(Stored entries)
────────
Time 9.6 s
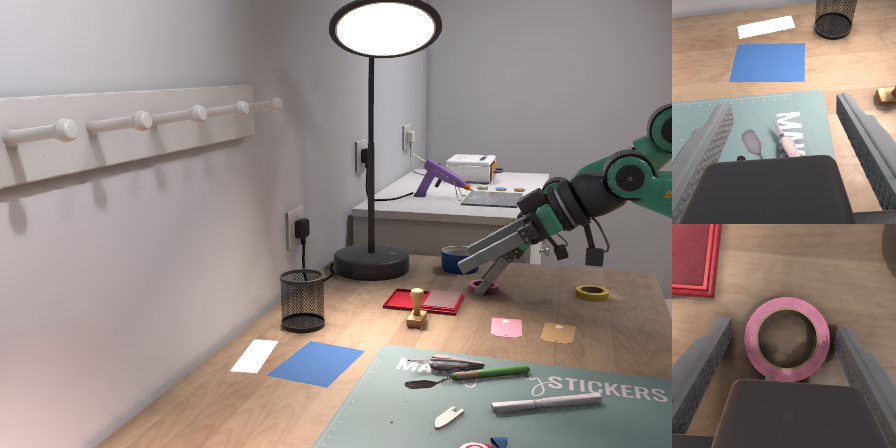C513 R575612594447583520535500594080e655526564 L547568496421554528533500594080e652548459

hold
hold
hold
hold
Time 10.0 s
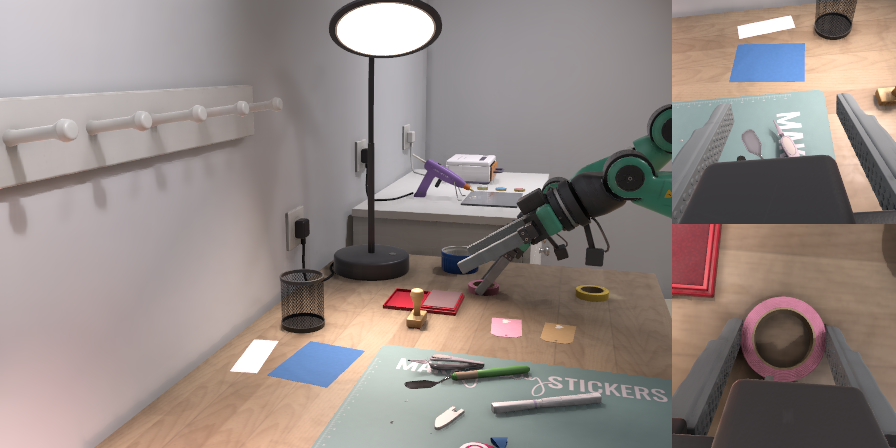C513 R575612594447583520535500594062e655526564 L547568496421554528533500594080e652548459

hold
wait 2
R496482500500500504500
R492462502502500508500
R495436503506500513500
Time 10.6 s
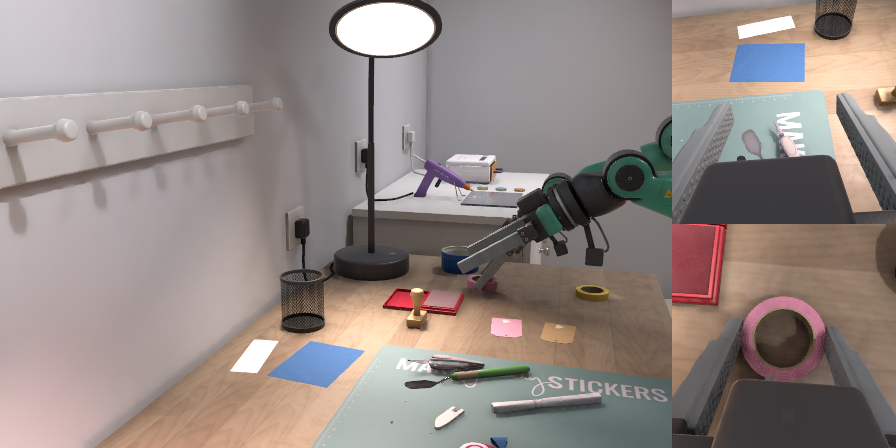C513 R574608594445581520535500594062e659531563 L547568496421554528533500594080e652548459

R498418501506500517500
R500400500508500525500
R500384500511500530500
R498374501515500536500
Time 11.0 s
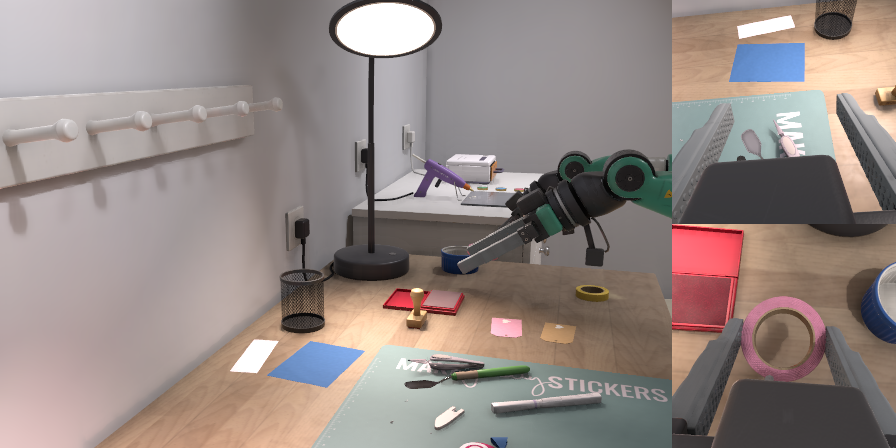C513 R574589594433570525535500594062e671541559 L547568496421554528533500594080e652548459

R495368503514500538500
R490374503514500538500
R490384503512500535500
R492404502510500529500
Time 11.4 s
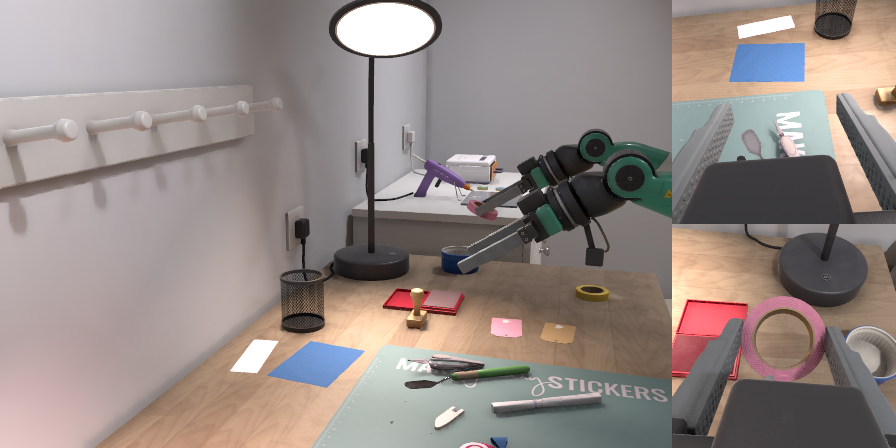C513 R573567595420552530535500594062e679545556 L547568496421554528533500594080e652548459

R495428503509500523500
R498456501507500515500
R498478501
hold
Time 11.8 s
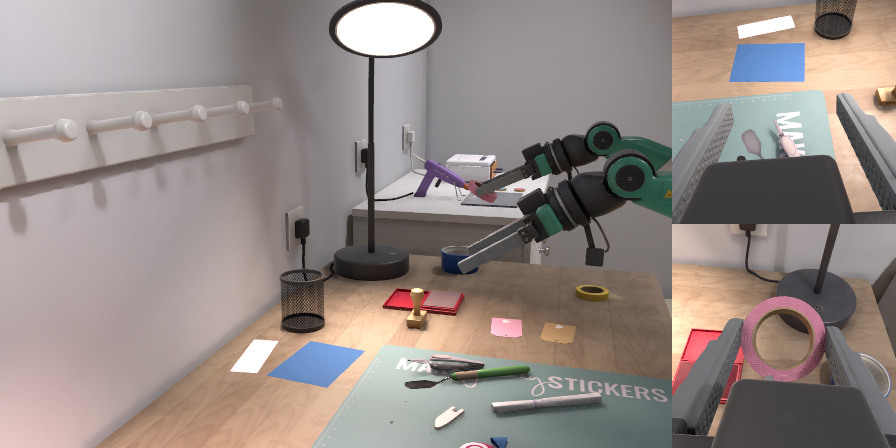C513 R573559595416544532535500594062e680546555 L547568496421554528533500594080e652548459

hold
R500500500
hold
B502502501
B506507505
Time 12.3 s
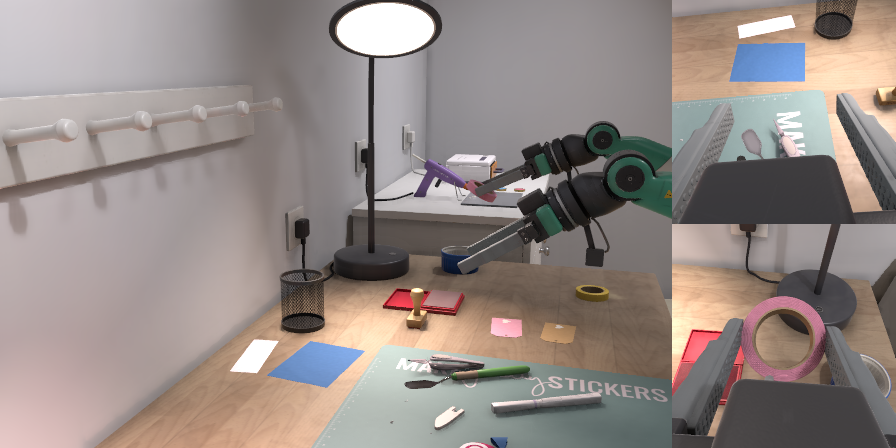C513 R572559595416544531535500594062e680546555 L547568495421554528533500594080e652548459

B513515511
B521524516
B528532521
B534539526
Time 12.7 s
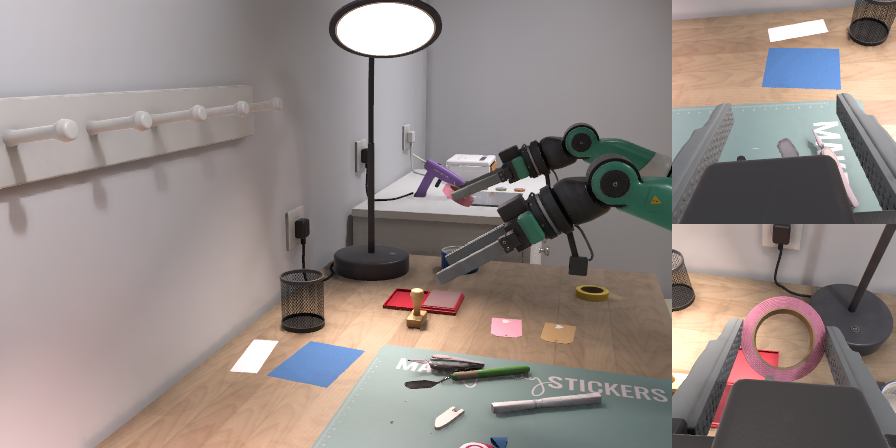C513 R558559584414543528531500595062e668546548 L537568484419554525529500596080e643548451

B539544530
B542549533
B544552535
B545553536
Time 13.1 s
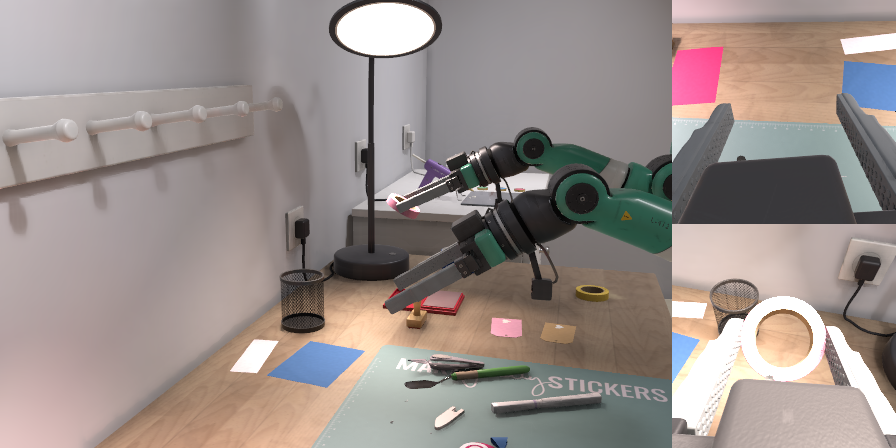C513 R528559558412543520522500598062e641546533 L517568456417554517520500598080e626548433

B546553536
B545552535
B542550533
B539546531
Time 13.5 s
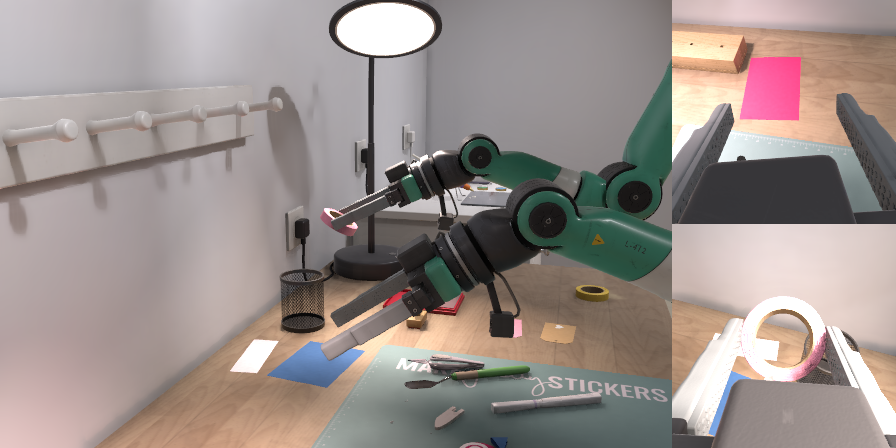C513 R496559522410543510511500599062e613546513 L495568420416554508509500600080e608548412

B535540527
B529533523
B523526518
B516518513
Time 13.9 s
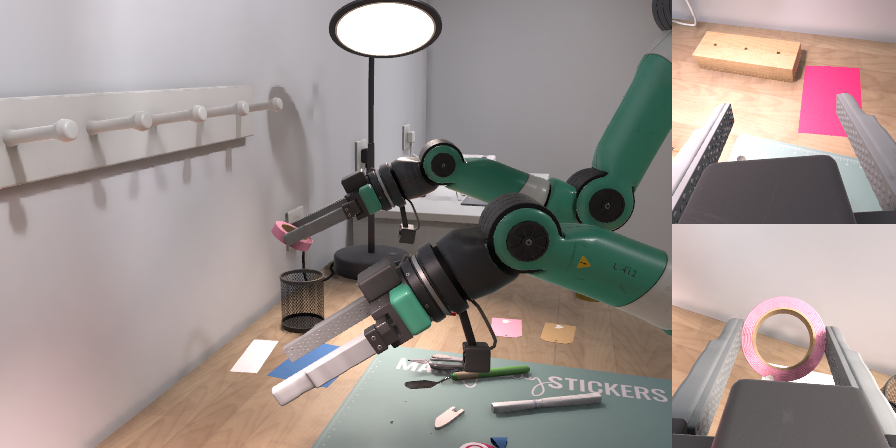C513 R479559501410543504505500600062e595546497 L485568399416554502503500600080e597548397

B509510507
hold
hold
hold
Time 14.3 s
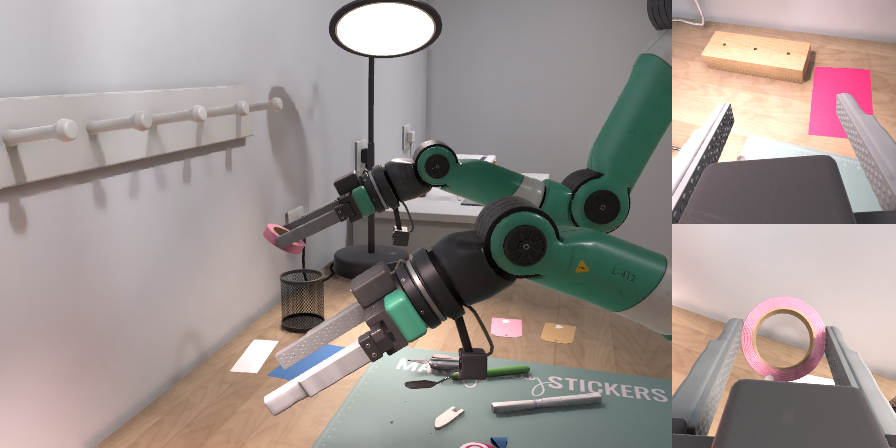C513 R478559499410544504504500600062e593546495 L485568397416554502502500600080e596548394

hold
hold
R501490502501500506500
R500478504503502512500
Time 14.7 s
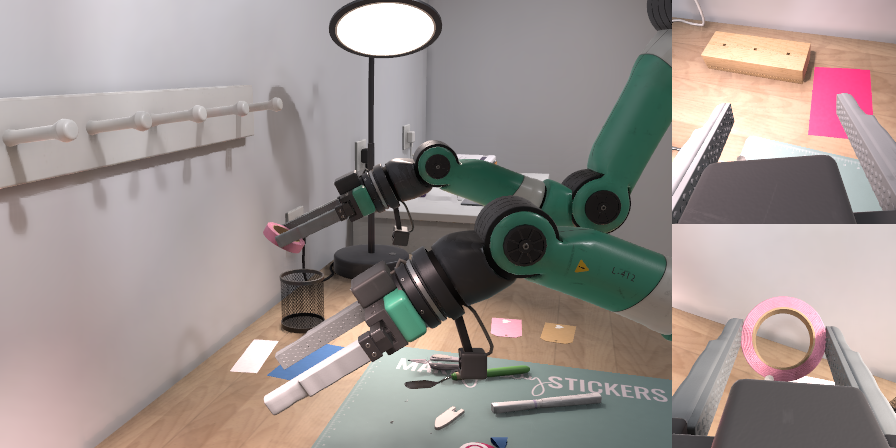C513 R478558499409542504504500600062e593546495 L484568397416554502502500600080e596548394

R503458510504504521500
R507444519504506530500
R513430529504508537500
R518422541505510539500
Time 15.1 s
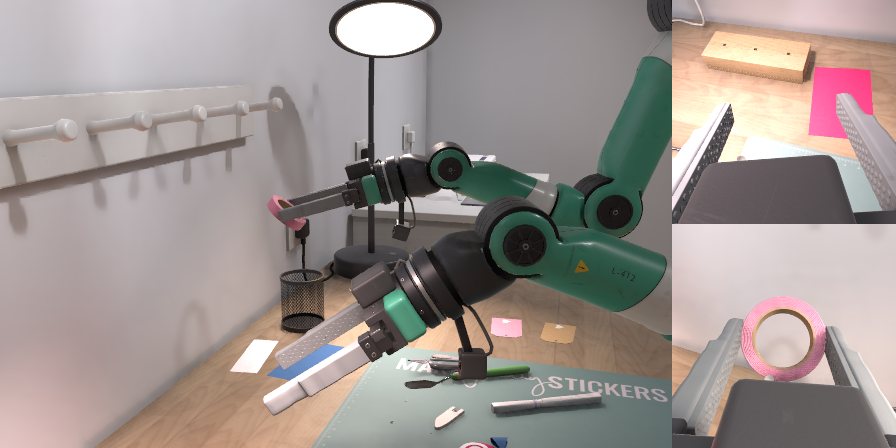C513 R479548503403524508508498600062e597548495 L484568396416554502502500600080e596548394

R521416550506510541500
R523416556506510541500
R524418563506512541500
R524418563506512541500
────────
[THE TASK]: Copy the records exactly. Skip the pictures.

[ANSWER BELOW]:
Time 9.6 s
C513 R575612594447583520535500594080e655526564 L547568496421554528533500594080e652548459

hold
hold
hold
hold
Time 10.0 s
C513 R575612594447583520535500594062e655526564 L547568496421554528533500594080e652548459

hold
wait 2
R496482500500500504500
R492462502502500508500
R495436503506500513500
Time 10.6 s
C513 R574608594445581520535500594062e659531563 L547568496421554528533500594080e652548459

R498418501506500517500
R500400500508500525500
R500384500511500530500
R498374501515500536500
Time 11.0 s
C513 R574589594433570525535500594062e671541559 L547568496421554528533500594080e652548459

R495368503514500538500
R490374503514500538500
R490384503512500535500
R492404502510500529500
Time 11.4 s
C513 R573567595420552530535500594062e679545556 L547568496421554528533500594080e652548459

R495428503509500523500
R498456501507500515500
R498478501
hold
Time 11.8 s
C513 R573559595416544532535500594062e680546555 L547568496421554528533500594080e652548459

hold
R500500500
hold
B502502501
B506507505
Time 12.3 s
C513 R572559595416544531535500594062e680546555 L547568495421554528533500594080e652548459

B513515511
B521524516
B528532521
B534539526
Time 12.7 s
C513 R558559584414543528531500595062e668546548 L537568484419554525529500596080e643548451

B539544530
B542549533
B544552535
B545553536
Time 13.1 s
C513 R528559558412543520522500598062e641546533 L517568456417554517520500598080e626548433

B546553536
B545552535
B542550533
B539546531
Time 13.5 s
C513 R496559522410543510511500599062e613546513 L495568420416554508509500600080e608548412

B535540527
B529533523
B523526518
B516518513
Time 13.9 s
C513 R479559501410543504505500600062e595546497 L485568399416554502503500600080e597548397

B509510507
hold
hold
hold
Time 14.3 s
C513 R478559499410544504504500600062e593546495 L485568397416554502502500600080e596548394

hold
hold
R501490502501500506500
R500478504503502512500
Time 14.7 s
C513 R478558499409542504504500600062e593546495 L484568397416554502502500600080e596548394

R503458510504504521500
R507444519504506530500
R513430529504508537500
R518422541505510539500
Time 15.1 s
C513 R479548503403524508508498600062e597548495 L484568396416554502502500600080e596548394

R521416550506510541500
R523416556506510541500
R524418563506512541500
R524418563506512541500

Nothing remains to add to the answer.